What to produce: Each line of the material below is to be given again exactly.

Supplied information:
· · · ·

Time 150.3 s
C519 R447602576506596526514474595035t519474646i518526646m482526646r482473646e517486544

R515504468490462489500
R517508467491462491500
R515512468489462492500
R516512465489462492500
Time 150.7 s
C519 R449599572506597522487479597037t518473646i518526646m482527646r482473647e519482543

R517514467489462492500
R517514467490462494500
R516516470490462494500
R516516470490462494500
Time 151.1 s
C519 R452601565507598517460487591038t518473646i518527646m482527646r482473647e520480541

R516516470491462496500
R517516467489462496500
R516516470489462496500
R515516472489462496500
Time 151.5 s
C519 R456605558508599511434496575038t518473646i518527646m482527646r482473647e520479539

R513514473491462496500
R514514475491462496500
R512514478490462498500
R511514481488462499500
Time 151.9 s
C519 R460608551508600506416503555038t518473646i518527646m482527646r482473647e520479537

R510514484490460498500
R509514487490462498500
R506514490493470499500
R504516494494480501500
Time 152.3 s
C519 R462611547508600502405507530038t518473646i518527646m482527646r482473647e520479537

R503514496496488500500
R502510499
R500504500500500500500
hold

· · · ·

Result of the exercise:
Time 150.3 s
C519 R447602576506596526514474595035t519474646i518526646m482526646r482473646e517486544

R515504468490462489500
R517508467491462491500
R515512468489462492500
R516512465489462492500
Time 150.7 s
C519 R449599572506597522487479597037t518473646i518526646m482527646r482473647e519482543

R517514467489462492500
R517514467490462494500
R516516470490462494500
R516516470490462494500
Time 151.1 s
C519 R452601565507598517460487591038t518473646i518527646m482527646r482473647e520480541

R516516470491462496500
R517516467489462496500
R516516470489462496500
R515516472489462496500
Time 151.5 s
C519 R456605558508599511434496575038t518473646i518527646m482527646r482473647e520479539

R513514473491462496500
R514514475491462496500
R512514478490462498500
R511514481488462499500
Time 151.9 s
C519 R460608551508600506416503555038t518473646i518527646m482527646r482473647e520479537

R510514484490460498500
R509514487490462498500
R506514490493470499500
R504516494494480501500
Time 152.3 s
C519 R462611547508600502405507530038t518473646i518527646m482527646r482473647e520479537

R503514496496488500500
R502510499
R500504500500500500500
hold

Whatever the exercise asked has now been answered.